Ken and Helen Fosket and their kids, 1957. I’m on the left.

A Lesson Learned

December 3 fell on a Sunday when I was seven. It was Mom’s birthday. “Today is my mom’s 39th birthday,” I excitedly announced at Sunday School. Margie, my teacher, was mom’s friend. “No it isn’t,” she told me. I was stunned. It wasn’t a lie. “Yes, it is! I know it is!”

“You’re right—it is her birthday. But it’s her 29th birthday, not her 39th!”

That’s the day I learned that women are sensitive about their age.

Mom remained 29 for many years.

But when she got into the years that begin with the letter S, my goofy mom found that she could not say her age. She’d stutter out, “S-s-s-s-s-s”, but she couldn’t get the other letters out to form the word for any age between sixty and seventy-nine.
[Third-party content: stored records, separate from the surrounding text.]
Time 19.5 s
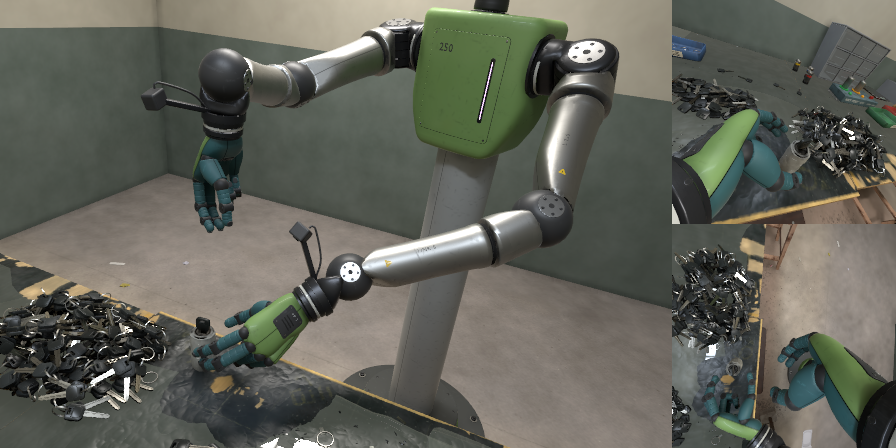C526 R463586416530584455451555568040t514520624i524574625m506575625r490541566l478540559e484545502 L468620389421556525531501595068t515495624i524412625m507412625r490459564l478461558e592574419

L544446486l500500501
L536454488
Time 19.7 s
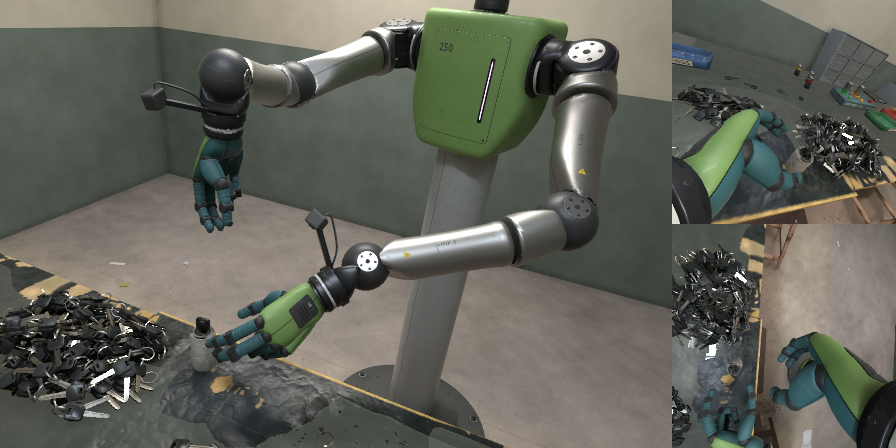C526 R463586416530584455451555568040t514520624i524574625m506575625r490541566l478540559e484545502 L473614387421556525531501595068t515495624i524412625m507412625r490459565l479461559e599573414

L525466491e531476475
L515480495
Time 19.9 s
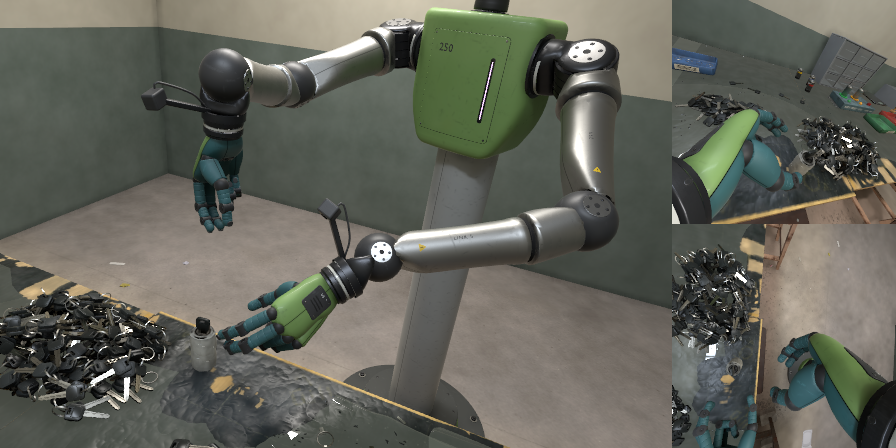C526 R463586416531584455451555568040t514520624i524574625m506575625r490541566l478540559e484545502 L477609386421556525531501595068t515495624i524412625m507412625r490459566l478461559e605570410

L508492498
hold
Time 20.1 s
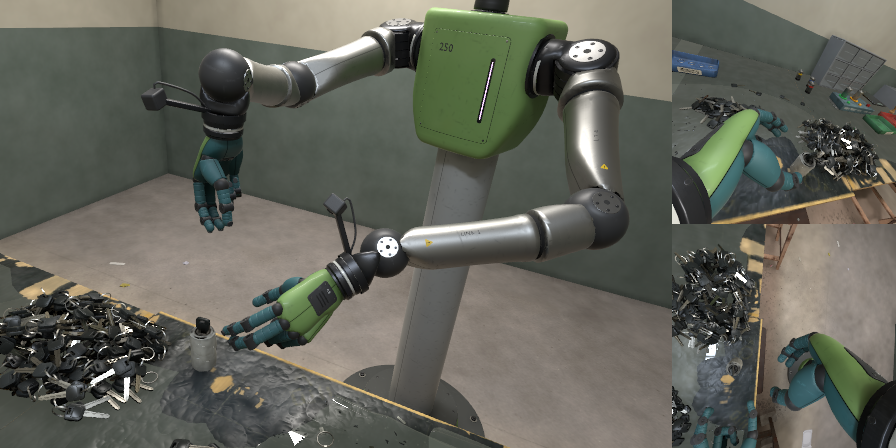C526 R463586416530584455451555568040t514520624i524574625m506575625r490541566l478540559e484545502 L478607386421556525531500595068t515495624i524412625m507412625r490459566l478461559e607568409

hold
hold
Sometimes You Just Have to Improvise

So she began to calculate her age in Celsius. Suddenly she was no longer 60. She was 15.55556 in Celsius!

She flew through those two decades, never having to reveal her true age. That is, unless someone in the room knew the Fahrenheit-to-Celsius conversion!

Since she reached her 80s she’s been able to live at peace with her age.

Mom has introduced her family to certain words or phrases that are peculiar to her. I don’t know where they came from, but they seem to suit her. Here are two examples: She no longer says Good for you but rather Good on you. And I wonder how many times this prayer warrior of a mama has prayed for my concern in that very moment, or has promised her prayer support with the words, I’ll tell God on you.

Mom’s 95th Birthday

This year she turned 95. We talked about a party for her. She planned a menu, a simple Saturday lunch menu that we might have had as kids. She rattled off a list of sandwiches and salads. Then she announced, “And cake at three!”

Ultimately the lunch at home turned into a meal at Anthony’s Homeport in Everett at noon. And then home for “cake at three,” of course!

Surrounded by her family, we partied the day away.

 

Mom and her Kids

Gram and her great-grands (2 missing)

200 photos of Gram with her Peeps

Party Number Two

I thought we were finished celebrating. But I got a phone call later that evening. Mom’s Bible study friends had planned a party for her the following day. Would Tom and I join them?

When the host had contacted Mom to arrange the party she asked Mom if she’d like to have cake at her party. Her reply? ‘No! I want potato chips!'” The snacks they promised turned out to be a wonderful spread of food, with lots of potato chips.

A group of us played Bananagrams. Whatever happened to those amazing spelling skills we had when we were kids?

We chattered, laughed, and ate. Clearly she is very well loved by these friends.

And when it was time for cake, out came a chocolate cake with a plastic tower on the top. It housed the candles. As they were lighted, they pulled away from the tower and became a ring of candles that rotated like a merry-go-round as it played Happy Birthday. Fortunately it only had fifteen candles.

Words of Wisdom

Mom shared a couple of pieces of wisdom with a few women at the party.

“One day I was driving down the road and I heard the Lord say to me,’What you will be, you are becoming.’ ‘What did you just say?’ I asked the Lord. He repeated, ‘What you will be, you are becoming,’ and added, ‘If you want to be a grumpy old woman you are going in the right direction!’

I didn’t want to be a grumpy old woman, so I changed my attitude.”

* * * * * * * *

“I once heard a radio preacher say, ‘Some people die living, and some live dying.’ I want to die living!”

Mom plans to live to at least 100. Good on you, Mama. Good on you!